L’élément central du makunouchi bento pendant l’époque d’Edo était le riz blanc, complété par des plats d’accompagnement comme le tamagoyaki (omelette japonaise roulée), les kamaboko (gâteaux de poisson japonais de type surimi) et les nimono (plats d’accompagnement mijotés). Crédit photo : Académie « kome » Plenus

1872 (5e année de Meiji) vit les débuts du chemin de fer. Si le train était un moyen de transport pratique, il était néanmoins relativement lent, le trajet entre Ueno et Utsunomiya prenant environ trois heures et demie. C’est ainsi qu’apparurent les ekiben, des bento que les voyageurs pouvaient apporter à bord des wagons. Le tout premier ekiben fut vendu au Japon à la gare d’Utsunomiya en 1885 (18e année de Meiji). Il se composait de deux boulettes de riz et de deux tranches de takuan (radis daikon mariné) enveloppées dans une gaine de bambou. L’extension progressive du système ferroviaire japonais à l’ensemble du pays s’accompagna du développement de la vente des ekiben. Au début, les ekiben se composaient principalement de boulettes de riz, de sandwichs et d’autres repas faciles à manger. À partir du milieu de l’ère Meiji (1868-1912), cependant, les ekiben commencèrent à être proposés dans le style des makunouchi bento, emballés dans des boîtes en bois mince. Les aliments contenus dans ces bento étant généralement les mêmes dans tout le pays, l’accent fut mis sur le kakegami, ou papier d’emballage, placé sur la boîte pour donner au bento une touche régionale. Ainsi, la plupart des kakegami produits à cette époque étaient ornés de magnifiques motifs destinés à évoquer la culture de leur région. L’attention et le soin apportés à la conception de ces kakegami, qui sont retirés et jetés lorsque le bento est mangé, sont l’expression d’un sens esthétique typiquement japonais. Les ekiben à base d’ingrédients de spécialité locaux commencèrent à apparaître vers 1897. Ce fut le début de la culture japonaise unique de l’ekiben, qui consiste à déguster des spécialités locales tout en admirant le paysage à travers les fenêtres des trains pendant le trajet. Les ekiben comprennent le taimeshi (riz à la dorade) de la gare de Shizuoka, le shumaibento (bento de raviolis chinois) de la gare de Yokohama, l’ikameshi (calmar fourré au riz) de la gare de Hakodate... Aujourd’hui, il existe plus de 3 500 types d’ekiben proposés au Japon.

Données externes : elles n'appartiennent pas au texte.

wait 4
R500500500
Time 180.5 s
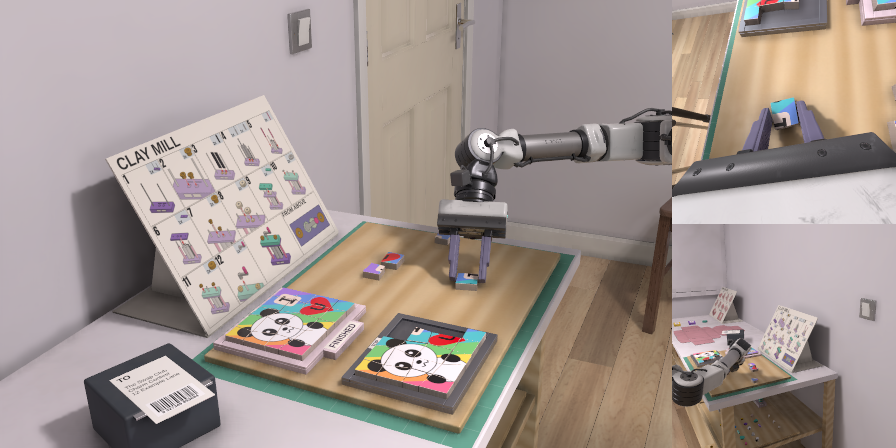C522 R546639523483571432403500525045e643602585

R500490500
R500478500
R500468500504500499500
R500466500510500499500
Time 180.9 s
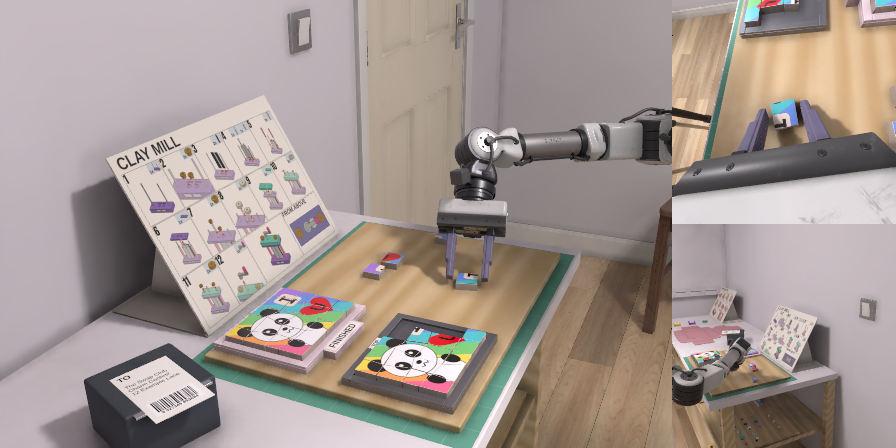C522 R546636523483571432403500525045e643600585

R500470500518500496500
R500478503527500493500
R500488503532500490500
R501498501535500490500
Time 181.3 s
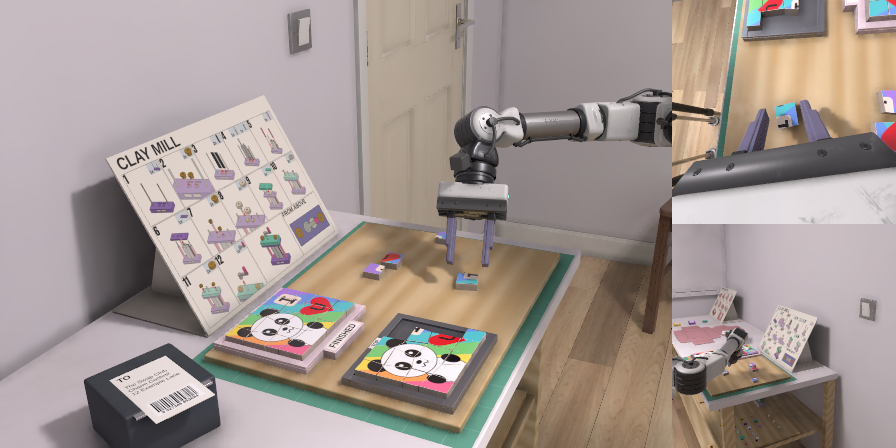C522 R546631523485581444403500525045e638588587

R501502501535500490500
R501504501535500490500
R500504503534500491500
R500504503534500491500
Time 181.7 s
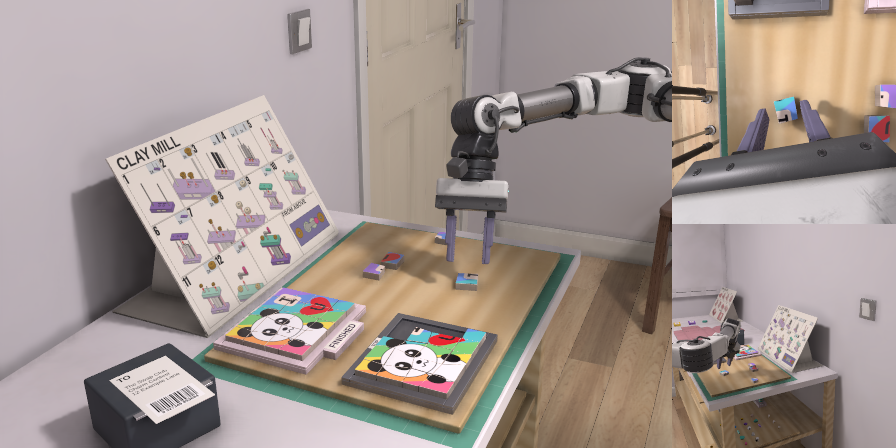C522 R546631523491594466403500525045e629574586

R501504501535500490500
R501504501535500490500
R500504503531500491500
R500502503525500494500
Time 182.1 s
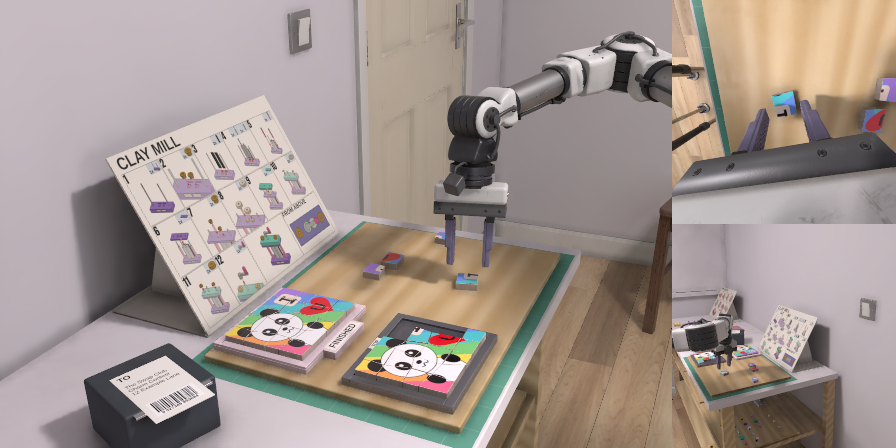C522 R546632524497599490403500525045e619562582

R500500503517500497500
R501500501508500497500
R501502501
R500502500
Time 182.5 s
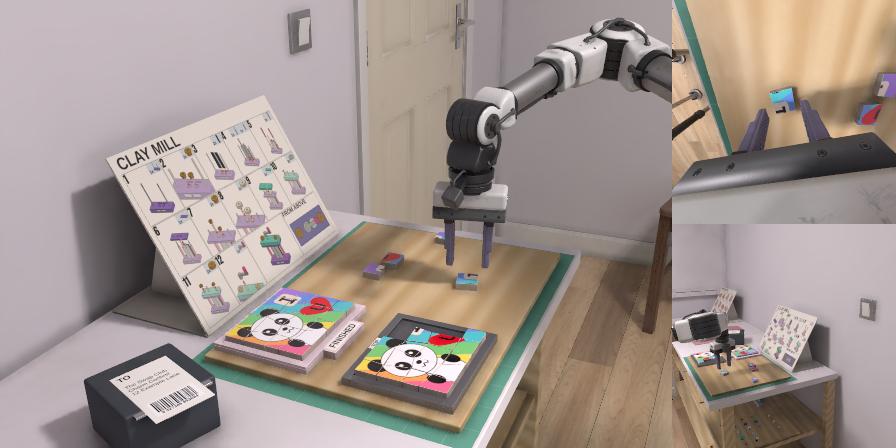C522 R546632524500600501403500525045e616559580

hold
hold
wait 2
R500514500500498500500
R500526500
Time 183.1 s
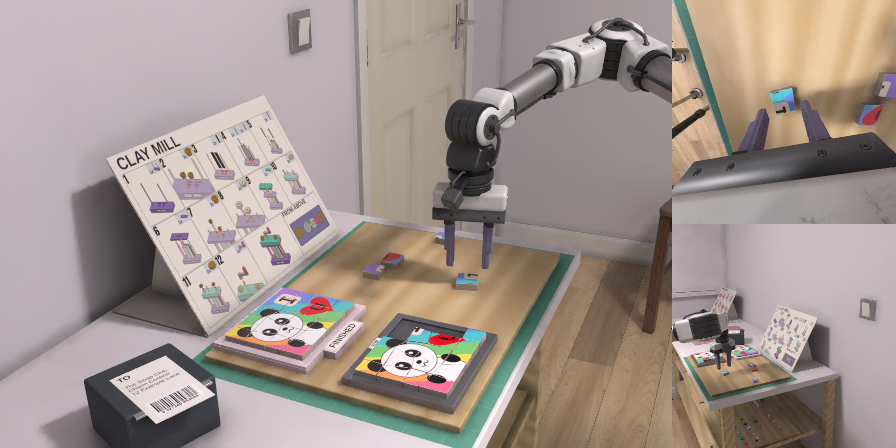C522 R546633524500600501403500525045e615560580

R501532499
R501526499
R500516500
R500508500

Les récipients en constituent un autre charme. Les boîtes à bento utilisées pour les ekiben ne sont pas seulement excellentes du point de vue fonctionnel - en matière de conservation de la chaleur, par exemple. Elles sont en effet également conçues dans un souci de design et d’esthétique, et sont de surcroît respectueuses de l’environnement, comme le « Toge no Kamameshi » de la gare de Yokokawa, dans la préfecture de Gunma, proposé dans un pot en terre ; le « Masunosushi » de la gare de Toyama, proposé dans un seau en bois enveloppé de feuilles de bambou ; le « San’in Tottori Kanimeshi » de la gare de Tottori, proposé dans un récipient en plastique écologique et biodégradable ; et le « Kuroge Wagyu Motaro Bento » de la gare de Matsusaka, dans la préfecture de Mie, qui joue une mélodie de boîte à musique lorsqu’on ouvre son couvercle. Aujourd’hui, les ekiben suscitent une attention considérable, même à l’étranger, en tant qu’expression exquise et typique de la culture alimentaire japonaise.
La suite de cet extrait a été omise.